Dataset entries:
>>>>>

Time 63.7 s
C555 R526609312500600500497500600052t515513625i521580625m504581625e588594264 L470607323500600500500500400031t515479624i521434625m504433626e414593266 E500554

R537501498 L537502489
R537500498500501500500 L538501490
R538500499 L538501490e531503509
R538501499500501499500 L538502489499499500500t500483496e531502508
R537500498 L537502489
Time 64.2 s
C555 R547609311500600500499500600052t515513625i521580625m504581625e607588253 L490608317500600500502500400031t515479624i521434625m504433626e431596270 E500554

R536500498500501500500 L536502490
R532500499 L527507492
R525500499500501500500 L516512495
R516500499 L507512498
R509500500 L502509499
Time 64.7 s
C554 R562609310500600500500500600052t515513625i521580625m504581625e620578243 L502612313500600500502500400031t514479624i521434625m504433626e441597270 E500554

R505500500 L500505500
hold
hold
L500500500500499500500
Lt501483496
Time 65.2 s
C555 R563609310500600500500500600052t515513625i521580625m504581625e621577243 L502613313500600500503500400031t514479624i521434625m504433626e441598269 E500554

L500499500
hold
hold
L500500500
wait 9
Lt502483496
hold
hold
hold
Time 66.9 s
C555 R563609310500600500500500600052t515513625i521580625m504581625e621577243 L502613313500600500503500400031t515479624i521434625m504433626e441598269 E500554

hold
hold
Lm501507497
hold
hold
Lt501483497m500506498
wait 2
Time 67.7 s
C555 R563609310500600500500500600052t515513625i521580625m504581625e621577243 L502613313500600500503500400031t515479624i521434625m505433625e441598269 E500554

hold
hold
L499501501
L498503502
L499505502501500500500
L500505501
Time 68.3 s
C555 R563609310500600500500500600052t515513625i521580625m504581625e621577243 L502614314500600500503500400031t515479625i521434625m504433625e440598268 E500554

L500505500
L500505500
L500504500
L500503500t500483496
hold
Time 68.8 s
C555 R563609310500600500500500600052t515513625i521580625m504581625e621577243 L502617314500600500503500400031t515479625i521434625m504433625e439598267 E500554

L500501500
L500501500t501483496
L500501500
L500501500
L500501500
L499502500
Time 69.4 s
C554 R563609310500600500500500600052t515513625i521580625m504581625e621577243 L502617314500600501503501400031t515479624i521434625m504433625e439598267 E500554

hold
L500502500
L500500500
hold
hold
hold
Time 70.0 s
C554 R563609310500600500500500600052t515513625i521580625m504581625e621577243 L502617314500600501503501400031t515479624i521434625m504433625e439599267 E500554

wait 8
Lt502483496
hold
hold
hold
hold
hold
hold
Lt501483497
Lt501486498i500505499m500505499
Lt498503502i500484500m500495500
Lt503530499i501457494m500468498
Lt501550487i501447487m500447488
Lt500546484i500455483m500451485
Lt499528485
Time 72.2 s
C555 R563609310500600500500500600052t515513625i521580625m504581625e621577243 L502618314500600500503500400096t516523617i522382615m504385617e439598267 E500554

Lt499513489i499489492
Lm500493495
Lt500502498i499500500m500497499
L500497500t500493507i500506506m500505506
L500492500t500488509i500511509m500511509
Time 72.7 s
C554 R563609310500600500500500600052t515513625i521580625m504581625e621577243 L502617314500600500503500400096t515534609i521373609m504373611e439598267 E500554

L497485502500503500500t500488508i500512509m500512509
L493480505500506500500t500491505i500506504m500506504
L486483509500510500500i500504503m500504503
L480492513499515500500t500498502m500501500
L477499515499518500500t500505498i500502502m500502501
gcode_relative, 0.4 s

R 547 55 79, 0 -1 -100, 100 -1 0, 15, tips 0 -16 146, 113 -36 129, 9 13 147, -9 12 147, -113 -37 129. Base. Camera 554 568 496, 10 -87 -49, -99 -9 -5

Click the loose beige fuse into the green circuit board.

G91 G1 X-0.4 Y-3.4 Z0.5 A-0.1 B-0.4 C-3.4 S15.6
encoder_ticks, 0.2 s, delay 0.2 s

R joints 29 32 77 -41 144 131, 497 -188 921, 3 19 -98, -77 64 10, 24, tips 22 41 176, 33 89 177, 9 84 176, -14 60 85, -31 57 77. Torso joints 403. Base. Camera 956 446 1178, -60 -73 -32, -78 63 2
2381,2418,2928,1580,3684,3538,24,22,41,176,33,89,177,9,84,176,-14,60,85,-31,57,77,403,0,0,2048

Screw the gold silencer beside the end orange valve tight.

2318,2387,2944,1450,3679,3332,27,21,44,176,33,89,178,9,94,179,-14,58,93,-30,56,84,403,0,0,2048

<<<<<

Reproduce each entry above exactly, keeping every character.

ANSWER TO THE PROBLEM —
Time 63.7 s
C555 R526609312500600500497500600052t515513625i521580625m504581625e588594264 L470607323500600500500500400031t515479624i521434625m504433626e414593266 E500554

R537501498 L537502489
R537500498500501500500 L538501490
R538500499 L538501490e531503509
R538501499500501499500 L538502489499499500500t500483496e531502508
R537500498 L537502489
Time 64.2 s
C555 R547609311500600500499500600052t515513625i521580625m504581625e607588253 L490608317500600500502500400031t515479624i521434625m504433626e431596270 E500554

R536500498500501500500 L536502490
R532500499 L527507492
R525500499500501500500 L516512495
R516500499 L507512498
R509500500 L502509499
Time 64.7 s
C554 R562609310500600500500500600052t515513625i521580625m504581625e620578243 L502612313500600500502500400031t514479624i521434625m504433626e441597270 E500554

R505500500 L500505500
hold
hold
L500500500500499500500
Lt501483496
Time 65.2 s
C555 R563609310500600500500500600052t515513625i521580625m504581625e621577243 L502613313500600500503500400031t514479624i521434625m504433626e441598269 E500554

L500499500
hold
hold
L500500500
wait 9
Lt502483496
hold
hold
hold
Time 66.9 s
C555 R563609310500600500500500600052t515513625i521580625m504581625e621577243 L502613313500600500503500400031t515479624i521434625m504433626e441598269 E500554

hold
hold
Lm501507497
hold
hold
Lt501483497m500506498
wait 2
Time 67.7 s
C555 R563609310500600500500500600052t515513625i521580625m504581625e621577243 L502613313500600500503500400031t515479624i521434625m505433625e441598269 E500554

hold
hold
L499501501
L498503502
L499505502501500500500
L500505501
Time 68.3 s
C555 R563609310500600500500500600052t515513625i521580625m504581625e621577243 L502614314500600500503500400031t515479625i521434625m504433625e440598268 E500554

L500505500
L500505500
L500504500
L500503500t500483496
hold
Time 68.8 s
C555 R563609310500600500500500600052t515513625i521580625m504581625e621577243 L502617314500600500503500400031t515479625i521434625m504433625e439598267 E500554

L500501500
L500501500t501483496
L500501500
L500501500
L500501500
L499502500
Time 69.4 s
C554 R563609310500600500500500600052t515513625i521580625m504581625e621577243 L502617314500600501503501400031t515479624i521434625m504433625e439598267 E500554

hold
L500502500
L500500500
hold
hold
hold
Time 70.0 s
C554 R563609310500600500500500600052t515513625i521580625m504581625e621577243 L502617314500600501503501400031t515479624i521434625m504433625e439599267 E500554

wait 8
Lt502483496
hold
hold
hold
hold
hold
hold
Lt501483497
Lt501486498i500505499m500505499
Lt498503502i500484500m500495500
Lt503530499i501457494m500468498
Lt501550487i501447487m500447488
Lt500546484i500455483m500451485
Lt499528485
Time 72.2 s
C555 R563609310500600500500500600052t515513625i521580625m504581625e621577243 L502618314500600500503500400096t516523617i522382615m504385617e439598267 E500554

Lt499513489i499489492
Lm500493495
Lt500502498i499500500m500497499
L500497500t500493507i500506506m500505506
L500492500t500488509i500511509m500511509
Time 72.7 s
C554 R563609310500600500500500600052t515513625i521580625m504581625e621577243 L502617314500600500503500400096t515534609i521373609m504373611e439598267 E500554

L497485502500503500500t500488508i500512509m500512509
L493480505500506500500t500491505i500506504m500506504
L486483509500510500500i500504503m500504503
L480492513499515500500t500498502m500501500
L477499515499518500500t500505498i500502502m500502501
gcode_relative, 0.4 s

R 547 55 79, 0 -1 -100, 100 -1 0, 15, tips 0 -16 146, 113 -36 129, 9 13 147, -9 12 147, -113 -37 129. Base. Camera 554 568 496, 10 -87 -49, -99 -9 -5

Click the loose beige fuse into the green circuit board.

G91 G1 X-0.4 Y-3.4 Z0.5 A-0.1 B-0.4 C-3.4 S15.6
encoder_ticks, 0.2 s, delay 0.2 s

R joints 29 32 77 -41 144 131, 497 -188 921, 3 19 -98, -77 64 10, 24, tips 22 41 176, 33 89 177, 9 84 176, -14 60 85, -31 57 77. Torso joints 403. Base. Camera 956 446 1178, -60 -73 -32, -78 63 2
2381,2418,2928,1580,3684,3538,24,22,41,176,33,89,177,9,84,176,-14,60,85,-31,57,77,403,0,0,2048

Screw the gold silencer beside the end orange valve tight.

2318,2387,2944,1450,3679,3332,27,21,44,176,33,89,178,9,94,179,-14,58,93,-30,56,84,403,0,0,2048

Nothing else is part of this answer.